In the above visuals, BirthDate and YearlyIncome are coming from their Dimension tables.
Any field that is going to be used as a value of a chart, table or Matrix visual, should come from Fact tables.
Examples of these values are; SalesAmount, Order Quantity, Count of Products been sold, Count of Customers purchased specific products, etc. If you don’t know what is the Fact table, read my article here about it.
The Count of ProductKey from the FactInternetSales table that you see above was one of the examples;
What If I don’t have Fact or Dimension tables designed property?

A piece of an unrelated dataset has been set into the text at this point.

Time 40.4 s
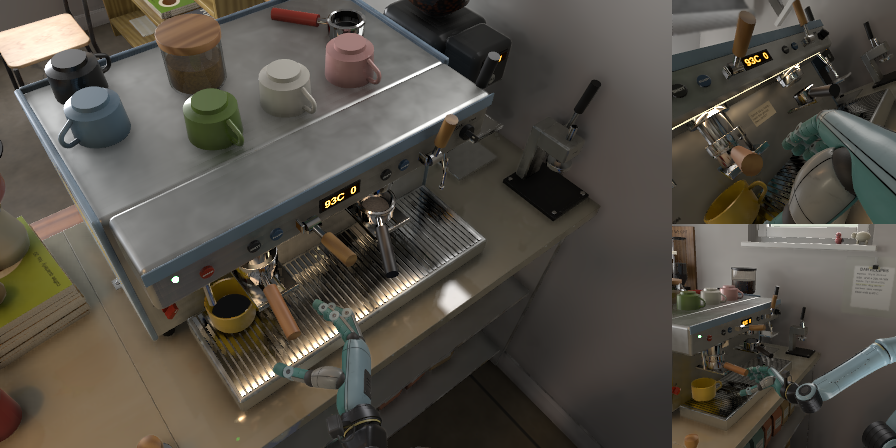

At this point, you might say that it is easy in a proper star-schema design where there are fact and dimension tables designed properly. However, in my model, everything is messed up. What should I do with that? That is a great question. My answer is this: Having a proper Power BI model design is the building block of all other steps afterwards. If you don’t have the right data model, everything is going to be messed up on top of it. You cannot build a house on top of a building block which is not solid itself. I’d say, whatever stage or step of the Power BI development you are; consider re-designing your model seriously. There are simple things that you can do to change your model to a good data model, it would take time, but it would well worth it. I explained one example of how to build a simple proper data model here.
Values in your visuals should come from Fact tables, and slicers/filters/axis/column or row headers should come from Dimension tables. For that, you do need to have proper dimension and fact table design. However, that is not hard to implement. Is there a problem you cannot get solved in your data model using these tips? let me know down in the comments below for free questions and answers, or use the Contact Us button in our website to set up a consulting time with me to discuss that.
I highly recommend reading my other articles about the basics of data modelling in Power BI;
- What is the Relationship in Power BI?
- What is the Cardinality of the Relationship?
- What is the Direction of the Relationship?
- Data preparation; First and Foremost Important task
- What is a Dimension table and why say No to a single big table
- Basics of Modeling in Power BI: Fact Tables
- Combining Dimension Tables in Power BI using Power Query; Foundation of Modeling in Power BI
- Star Schema and How to Build It
- Creating a Shared Dimension Using Power Query and Power BI
- Build Your First Star Schema Model in Action
- Budget vs. Actual: Zero Complexity model in Power BI
- Budget vs. Actual: Calculations in DAX
4 thoughts on “Why My Values are Not Showing Correctly in Power BI?”
I’m curios about why everyone is always promoting the dimensional model (star schemes) when it has so many flaws? The major flaw is of course that such model can’t answer many important questions. Eg it can’t answer these two questions “average age for customers making $100 purchases” and “average sales amount for customers aged 25”. Another problem is that dimensions can’t filter each other so when you choose a specific year you still see customers for the other years. Other models, such as KeyTable, can handle these problems. Would be interesting to hear your take on this!
All of these questions you mentioned are sample of measures which can be written simply in DAX. the model designed in a star schema would be able to answer that using those DAX measures. I am not saying that if you use star-schema, then you don’t need DAX. you would need DAX anyways, but complication of that would be much less, and the performance much higher. at the end of the day, it is all about the performance further along the road.
Thank you very much for this article.
We can also use the function CROSSFILTER especially if we want to count items that there are not into the fact table (for example ProductSubcategory)
Yes, we can use CROSSFILTER function in DAX, however, that will make the relationship both directional which cause performance issues. the best is always to get values from the fact table anyways.